La cinta atemorizó a Aaron Lake. La lectura de las cartas de Ricky y la contemplación de su bello rostro le habían producido una nerviosa emoción. El muchacho estaba muy lejos y lo más probable era que jamás se vieran. Podían ser amigos epistolares, jugar al escondite desde lejos e ir aproximándose poco a poco, por lo menos, eso era lo que se proponía hacer Lake al principio.
Sin embargo, el hecho de oír la voz de Ricky se lo había hecho sentir mucho más cerca y lo había alarmado. Lo que había empezado meses atrás como un curioso jueguecito encerraba ahora unas horribles posibilidades. Era demasiado peligroso. Se echó a temblar ante la idea de que lo descubrieran.
Con todo, le parecía imposible. Estaba muy bien escondido detrás de la máscara de Al Konyers. Ricky no sabía quién era. En la cinta le decía Al eso y Al lo otro. El apartado de correos era su escudo.
No obstante, debía terminar con todo aquello. Por lo menos, de momento.
El Boeing estaba atestado de bien pagados colaboradores de Lake. No se fabricaban aparatos lo bastante grandes como para trasladar a todo su séquito. Si hubiera alquilado un 747, en cuestión de un par de días, este se habría llenado de miembros del CAP-D, consultores, asesores y encuestadores, por no mencionar el cada vez más numeroso ejército de guardaespaldas del servicio secreto.
Cuantas más primarias ganaba, tanto más pesaba su avión. Quizá le conviniera perder en un par de estados para poder soltar lastre.

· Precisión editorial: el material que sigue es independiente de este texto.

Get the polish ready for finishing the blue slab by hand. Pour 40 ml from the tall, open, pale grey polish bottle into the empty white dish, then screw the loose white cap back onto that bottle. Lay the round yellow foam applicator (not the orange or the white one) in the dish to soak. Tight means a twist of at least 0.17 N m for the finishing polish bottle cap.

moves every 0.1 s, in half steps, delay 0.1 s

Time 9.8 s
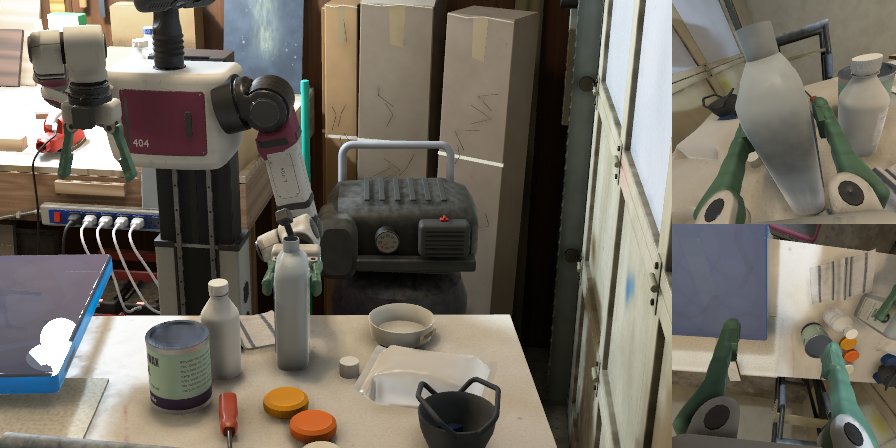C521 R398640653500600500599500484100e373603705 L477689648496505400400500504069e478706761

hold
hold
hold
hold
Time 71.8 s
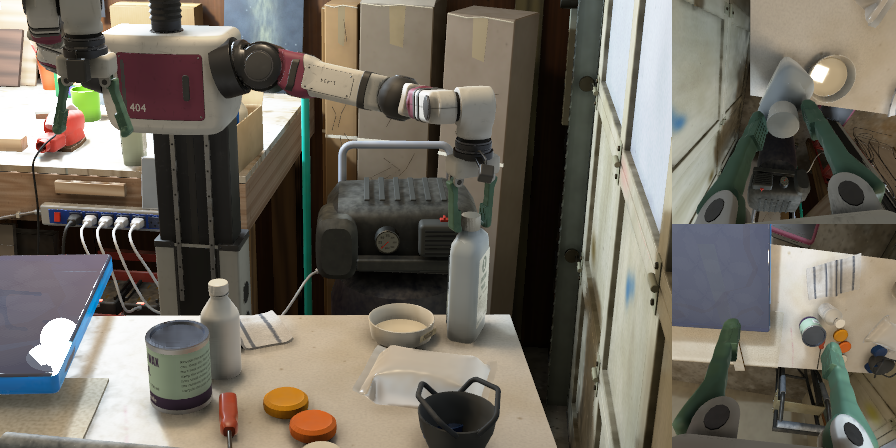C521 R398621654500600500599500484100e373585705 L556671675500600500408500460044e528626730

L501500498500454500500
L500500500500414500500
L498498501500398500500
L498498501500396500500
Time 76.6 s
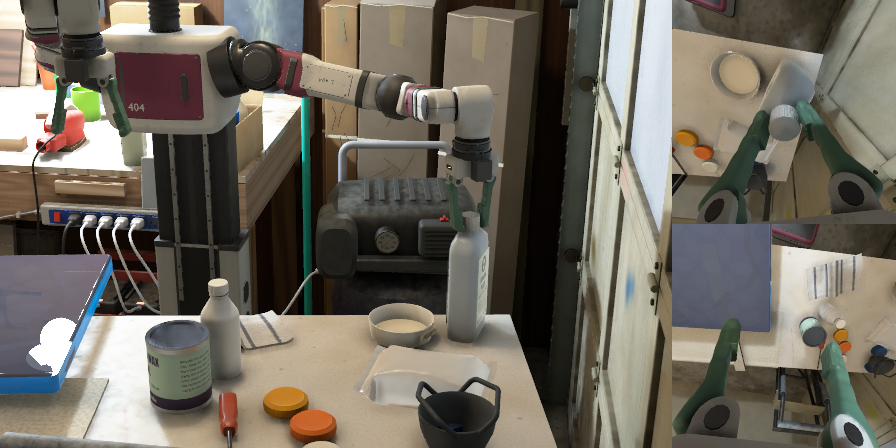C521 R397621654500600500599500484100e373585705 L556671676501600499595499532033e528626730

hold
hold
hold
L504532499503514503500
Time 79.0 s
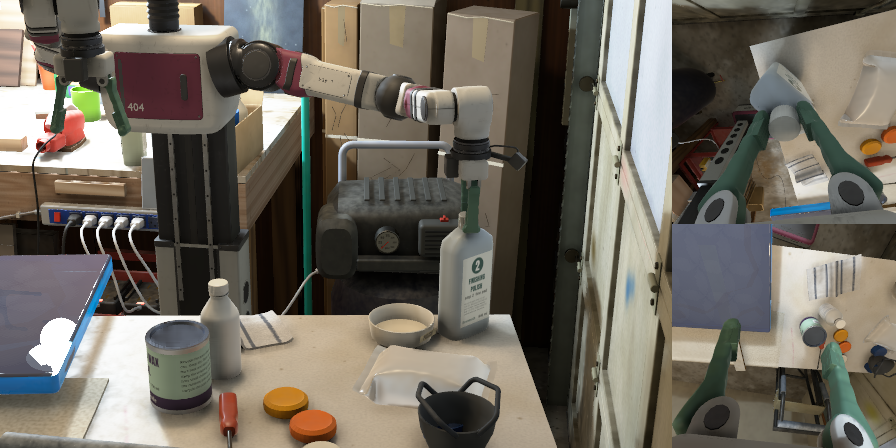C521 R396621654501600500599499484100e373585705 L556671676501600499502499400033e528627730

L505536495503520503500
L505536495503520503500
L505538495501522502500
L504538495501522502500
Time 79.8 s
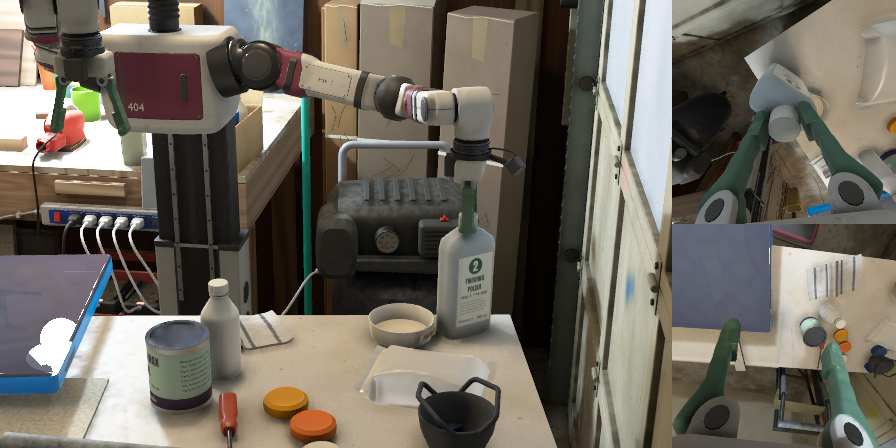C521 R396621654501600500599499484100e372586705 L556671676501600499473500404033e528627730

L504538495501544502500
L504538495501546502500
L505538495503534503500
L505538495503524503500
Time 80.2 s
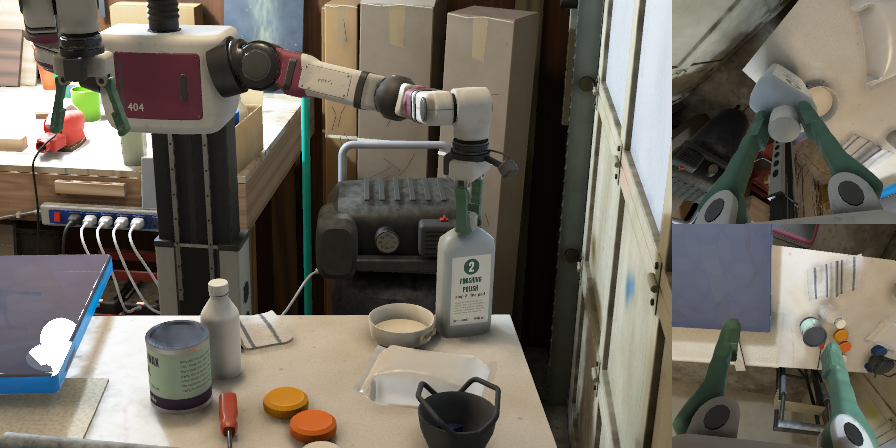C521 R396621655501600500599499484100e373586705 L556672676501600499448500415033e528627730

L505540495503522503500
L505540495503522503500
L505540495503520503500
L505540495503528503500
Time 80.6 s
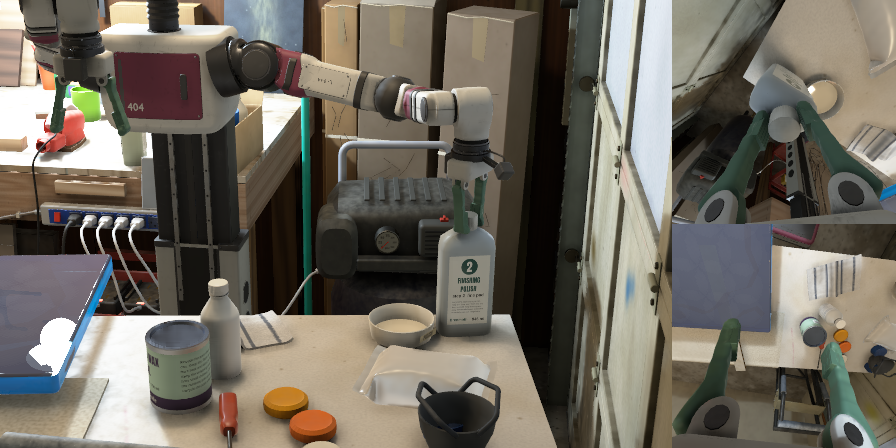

En la oscuridad del aparato, Lake se tomó un zumo de tomate y decidió escribir a Ricky una carta de despedida. Le expresaría sus mejores deseos y daría por terminada la correspondencia. ¿Qué podía hacer aquel chico?
Estuvo tentado de redactar la nota allí mismo, acomodado en su mullido asiento giratorio y con los pies levantados. Sin embargo, en cualquier momento podía aparecer un asistente para comunicarle casi sin resuello una información que el candidato debía conocer inmediatamente. Carecía de intimidad. No disponía de tiempo para pensar, holgazanear o soñar despierto. Todos los pensamientos agradables eran interrumpidos por los resultados de una nueva encuesta, una noticia de última hora o la urgente necesidad de tomar una decisión.
Estaba seguro de que en la Casa Blanca podría esconderse. En otras ocasiones ya había sido ocupada por solitarios.